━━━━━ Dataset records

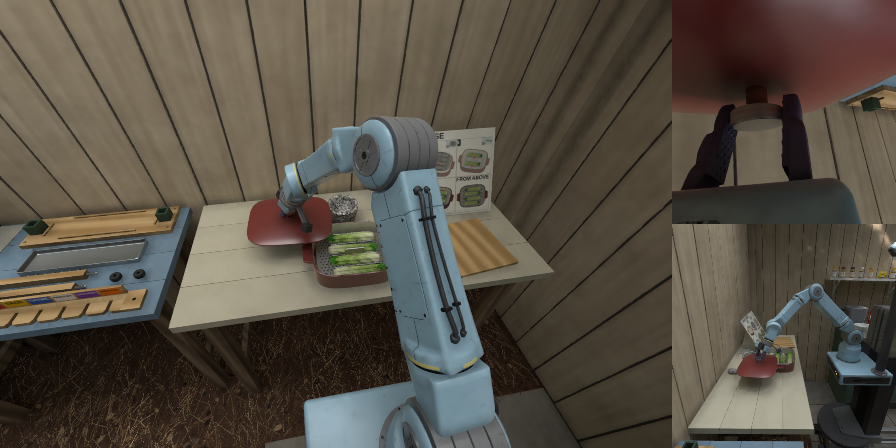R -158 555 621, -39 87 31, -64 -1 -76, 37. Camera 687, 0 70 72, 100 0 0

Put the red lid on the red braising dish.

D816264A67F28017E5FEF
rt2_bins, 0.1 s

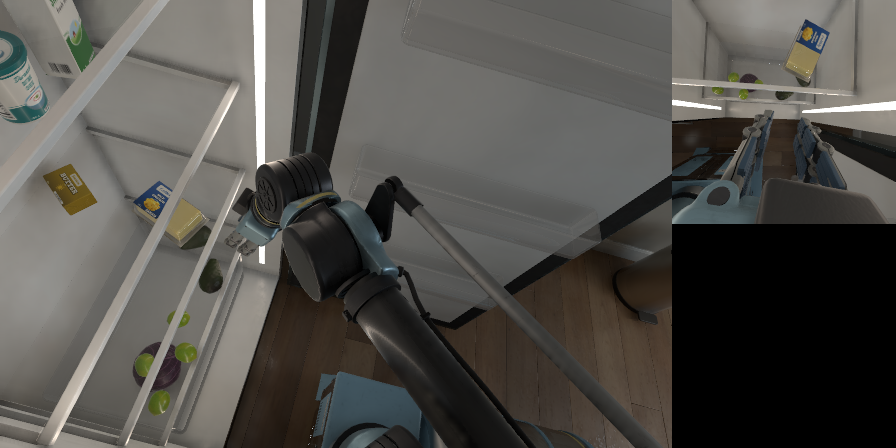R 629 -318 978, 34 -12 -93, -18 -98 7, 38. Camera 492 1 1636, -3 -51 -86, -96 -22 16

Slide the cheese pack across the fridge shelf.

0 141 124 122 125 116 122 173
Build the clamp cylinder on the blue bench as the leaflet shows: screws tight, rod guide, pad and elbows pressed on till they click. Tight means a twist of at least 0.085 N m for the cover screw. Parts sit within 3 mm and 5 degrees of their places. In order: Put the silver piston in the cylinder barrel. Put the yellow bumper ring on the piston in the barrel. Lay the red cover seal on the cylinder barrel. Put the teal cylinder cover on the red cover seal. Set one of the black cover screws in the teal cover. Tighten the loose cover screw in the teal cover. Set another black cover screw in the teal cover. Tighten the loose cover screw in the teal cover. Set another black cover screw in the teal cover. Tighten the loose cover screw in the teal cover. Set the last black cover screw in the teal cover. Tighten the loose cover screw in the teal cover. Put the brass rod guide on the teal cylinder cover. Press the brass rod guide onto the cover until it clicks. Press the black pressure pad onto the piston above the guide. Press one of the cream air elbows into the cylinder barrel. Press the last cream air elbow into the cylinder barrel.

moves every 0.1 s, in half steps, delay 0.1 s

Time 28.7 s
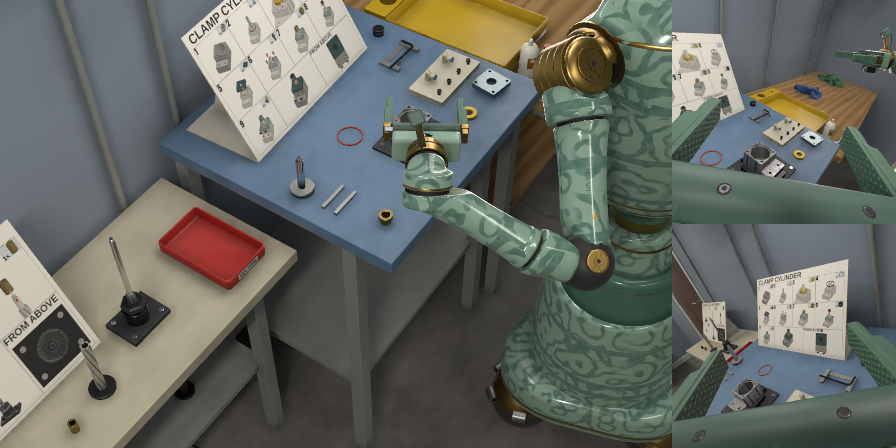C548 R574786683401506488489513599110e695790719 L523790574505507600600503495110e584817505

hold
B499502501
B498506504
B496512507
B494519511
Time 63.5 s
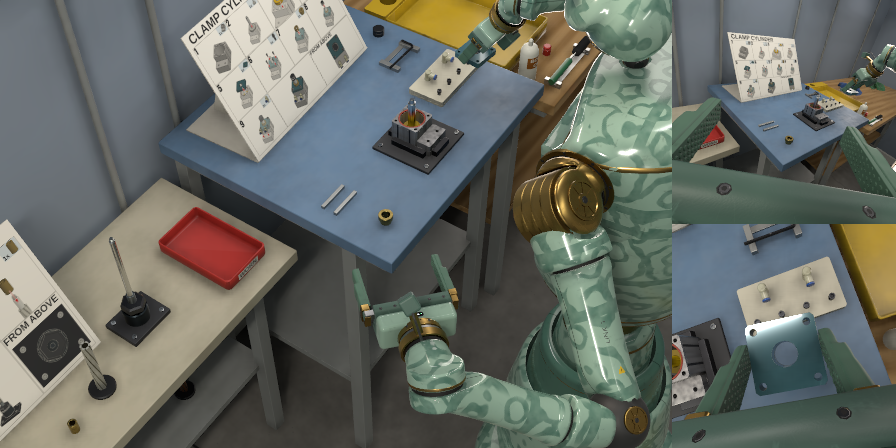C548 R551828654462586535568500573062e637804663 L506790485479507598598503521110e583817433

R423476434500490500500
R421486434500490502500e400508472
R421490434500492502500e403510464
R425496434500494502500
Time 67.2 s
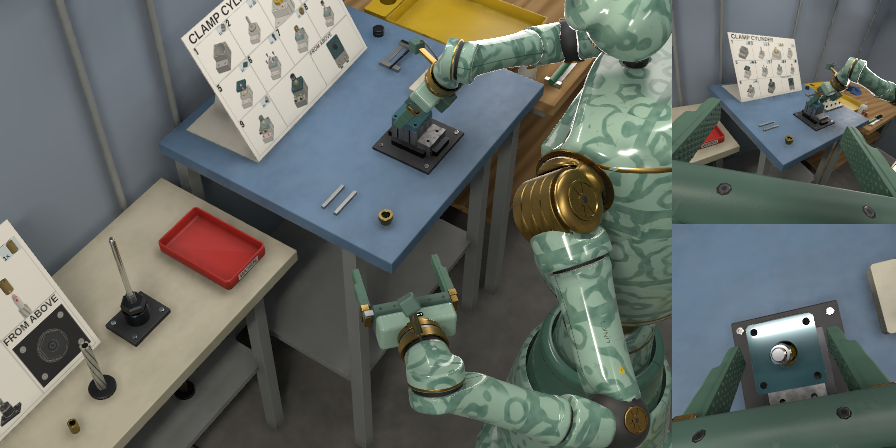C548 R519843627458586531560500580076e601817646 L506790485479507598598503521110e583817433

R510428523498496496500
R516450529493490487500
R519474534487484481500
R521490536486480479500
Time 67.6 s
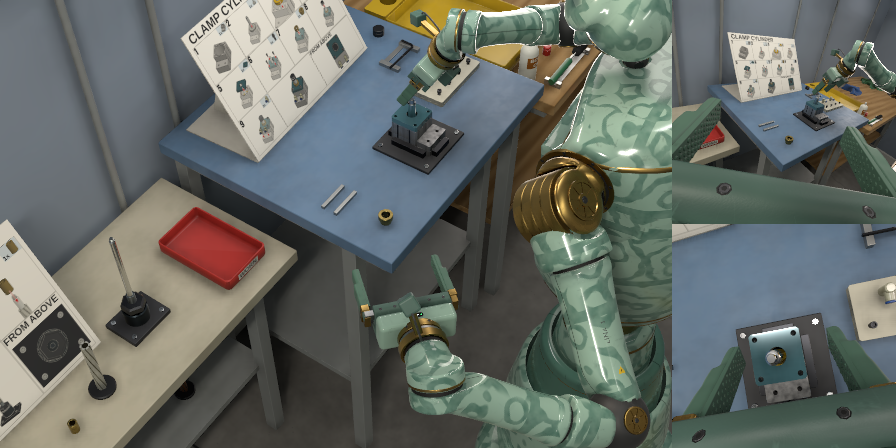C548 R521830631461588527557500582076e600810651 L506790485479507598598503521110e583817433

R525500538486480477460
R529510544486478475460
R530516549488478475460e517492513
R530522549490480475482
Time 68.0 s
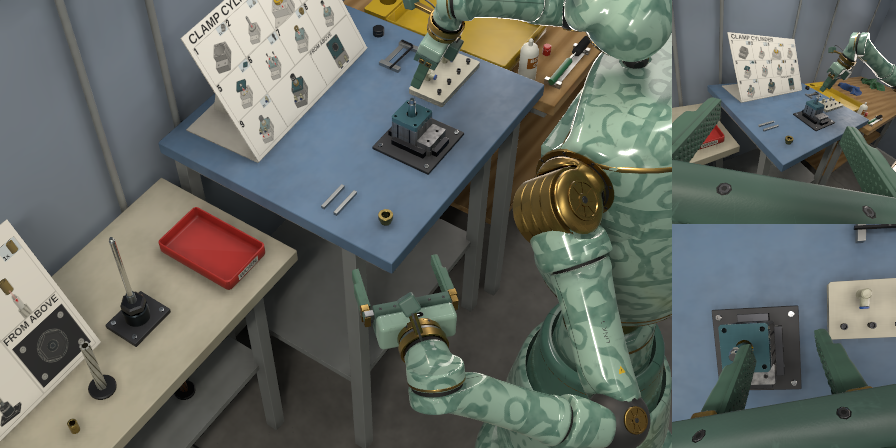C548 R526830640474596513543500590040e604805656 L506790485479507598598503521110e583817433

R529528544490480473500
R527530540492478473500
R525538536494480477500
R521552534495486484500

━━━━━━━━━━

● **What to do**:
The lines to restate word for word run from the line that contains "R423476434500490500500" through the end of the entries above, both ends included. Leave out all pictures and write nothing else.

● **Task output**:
R423476434500490500500
R421486434500490502500e400508472
R421490434500492502500e403510464
R425496434500494502500
Time 67.2 s
C548 R519843627458586531560500580076e601817646 L506790485479507598598503521110e583817433

R510428523498496496500
R516450529493490487500
R519474534487484481500
R521490536486480479500
Time 67.6 s
C548 R521830631461588527557500582076e600810651 L506790485479507598598503521110e583817433

R525500538486480477460
R529510544486478475460
R530516549488478475460e517492513
R530522549490480475482
Time 68.0 s
C548 R526830640474596513543500590040e604805656 L506790485479507598598503521110e583817433

R529528544490480473500
R527530540492478473500
R525538536494480477500
R521552534495486484500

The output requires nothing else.